Why are we drawn to certain cities? Perhaps because of a story read in childhood. Or a chance teenage meeting. Or simply because the place touches us, embodying in its tribes, towers and history an aspect of our understanding of what it means to be human. Paris is about romantic love. Lourdes equates with devotion. New York means energy. London is forever trendy.
Berlin is all about volatility. Its identity is based not on stability but on change. No other city has repeatedly been so powerful, and fallen so low. No other capital has been so hated, so feared, so loved. Today Berlin has emerged from centuries of conflict and decades of heinous division to be Europe’s most extraordinary, transformed, creative capital.
Over the last five years I’ve been writing a history of this city, as many of you know. In the coming days Berlin: Imagine a City will be published in the UK, Canada, the Netherlands and Poland. The US edition comes out in November on the 25th anniversary of the fall of the Wall. In the book I tell Berlin’s story through portraits of two dozen Berliners, from the wild medieval balladeer whose suffering might explain the Nazi’s rise to power to an ambitious prostitute who refashioned herself as a royal princess, from a Scottish mercenary who fought in the Thirty Years War to the fearful Communist Party functionary who helped to build the Wall. Alongside them are Dietrich and Goebbels, Riefenstahl and Speer, Bowie and not a few Berghain’s techno DJs. They are among the 24 people who made Berlin, as Berlin made them.
Some of you may have seen my FT Weekend piece on David Bowie’s Berlin or my Top 10 Berliners in Literature in the Guardian. For those of you in the UK, I’ll be talking about the book on Radio 4’s Saturday Live!, at the Bath, Hay and Edinburgh Book Festivals, and in London at the Goethe Institut at a special ‘Imagining Berlin’ evening event with the glorious Rosie Goldsmith on Monday April 28th. You can keep up with latest news via Facebook, Twitter or my new-and-improved website.

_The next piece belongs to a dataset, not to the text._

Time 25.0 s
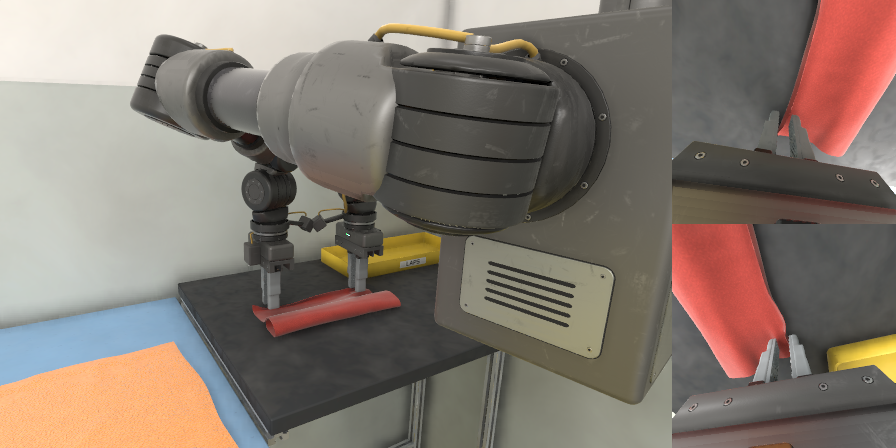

Plus — fanfare of trumpets – the Washington Post has chosen it as a Book of the Year, its reviewer Gerard De Groot writing, “Berlin is the most extraordinary work of history I’ve ever read. To call it history is, in fact, reductive. There’s some historical analysis, quite a lot of fiction, some philosophizing, lashings of wit and a fair dose of invective. It’s a work of imagination, reflection, reverence, perplexity and criticism that reveals as much about the author’s precocious mind as it does about the city he adores. The book’s most profound feature, however, is its stunningly beautiful writing – phrases of transcendent rhythm force the reader to reverse and read again.”